Non è da escludere che gli aiuti corrispostigli a più riprese da esponenti della Sinistra di governo e dalla stessa casa reale finissero per condizionare in senso moderato gli orientamenti politici del Garibaldi. Già vicino allo Zanardelli e al Depretis, fu però con F. Crispi che il Garibaldi, anche in nome della comune appartenenza alla tradizione democratica e anticlericale, trovò il massimo della sintonia, prima in merito al problema della capitale e della sua amministrazione (Menotti, che era anche presidente del Consiglio provinciale, favorì il disegno accentratore del Crispi), quindi – e soprattutto – in materia di politica coloniale. Proprio in questo snodo fondamentale del progetto crispino, il Garibaldi, che già aveva avuto modi di pronunziarsi in Parlamento a favore della conquista dell’Abissinia, prese una posizione di chiaro sostegno alla scelta espansionistica, argomentandola con ragioni di prestigio internazionale e corroborandola di valutazioni tecnico-militari che talvolta lo portavano a rispolverare il proprio passato di combattente (nel 1887, all’indomani della sconfitta di Dogali, avrebbe voluto guidare insieme con il cognato Stefano Canzio una colonna di volontari, convinto che contro la guerriglia praticata dagli indigeni il sistema di combattimento tipico delle truppe in camicia rossa avrebbe avuto probabilità di successo superiori a quello dei regolari). Era suo l’o.d.g. del 5 marzo 1890 che, approvato dalla Camera, ne sanciva il consenso al “prudente indirizzo della politica africana” deciso dal governo con la recente creazione della colonia Eritrea. In seguito ulteriori suoi atteggiamenti filocrispini avrebbero indotto F. Cavallotti ad ammonirlo con qualche rudezza, scrivendogli: “Vai piano nei brindisi tu che insieme con un gran nome ereditasti dei doveri”.

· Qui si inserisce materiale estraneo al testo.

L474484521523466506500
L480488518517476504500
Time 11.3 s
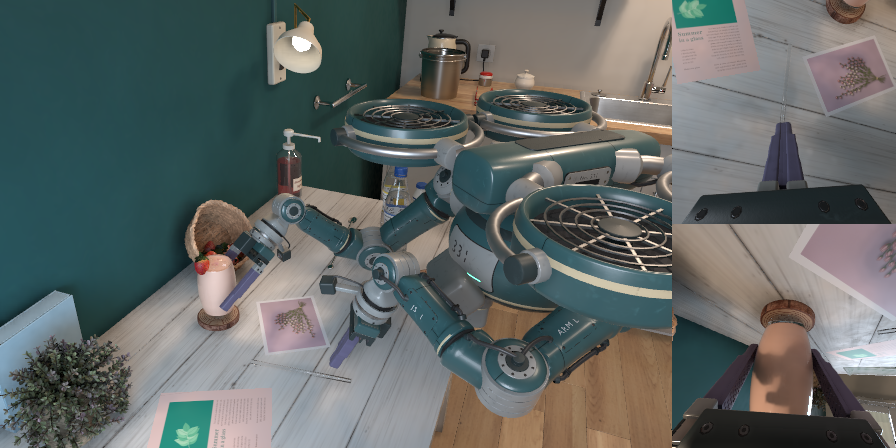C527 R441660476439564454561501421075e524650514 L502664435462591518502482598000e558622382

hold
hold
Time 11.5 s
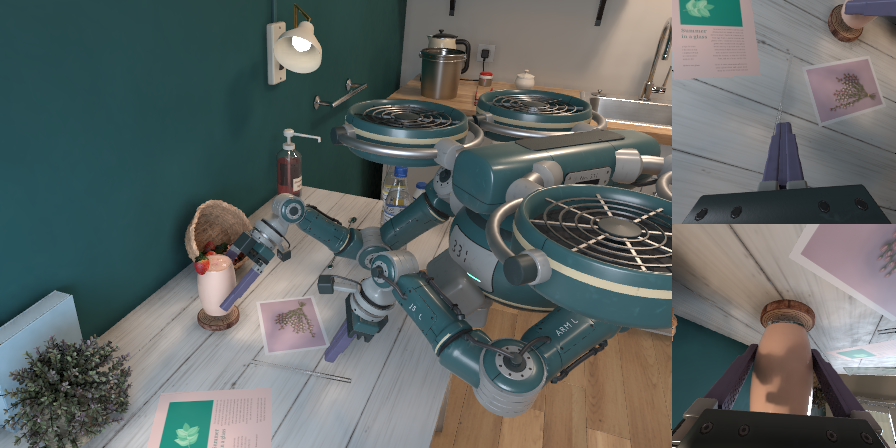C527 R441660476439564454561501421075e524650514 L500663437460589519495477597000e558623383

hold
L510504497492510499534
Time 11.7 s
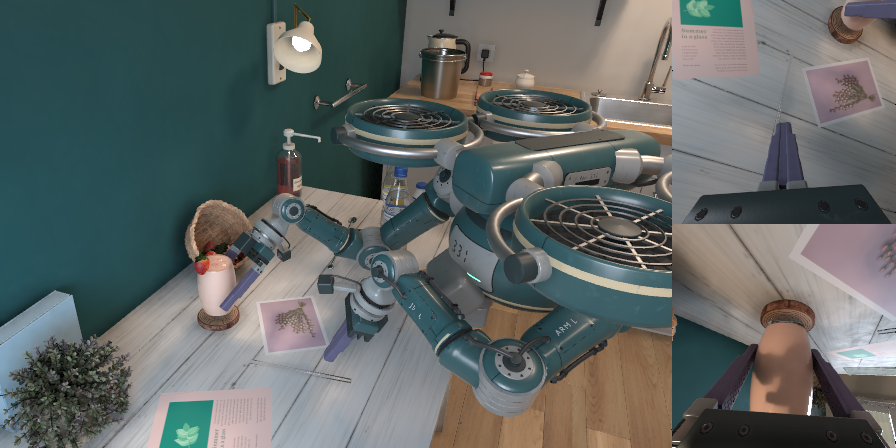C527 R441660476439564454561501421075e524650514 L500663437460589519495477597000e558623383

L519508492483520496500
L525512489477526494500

Ammalatosi di una febbre malarica mentre si trovava nella tenuta di Carano, il Garibaldi, che l’anno prima era uscito quasi incolume da una caduta in un pozzo profondo 14 m, morì a Roma il 23 agosto 1903.
I solenni funerali, con la partecipazione di veterani, reduci, ex combattenti, massoni, di una delegazione dell’Unione liberale di cui era stato a lungo presidente e di una folla di gente comune, muovendo dalla romana porta S. Giovanni trasportarono la salma fino a Carano, dove ebbe luogo la sepoltura. Durante il percorso sull’Appia, all’altezza di Cecchina, sopraggiunse a cavallo G. d’Annunzio il quale, fermato il corteo, pronunziò un ispirato discorso commemorativo.
Il Garibaldi, che aveva sposato Italia Bideschini, alla sua morte lasciò cinque figli: Anita, Rosina, Gemma, Beppina e Giuseppe.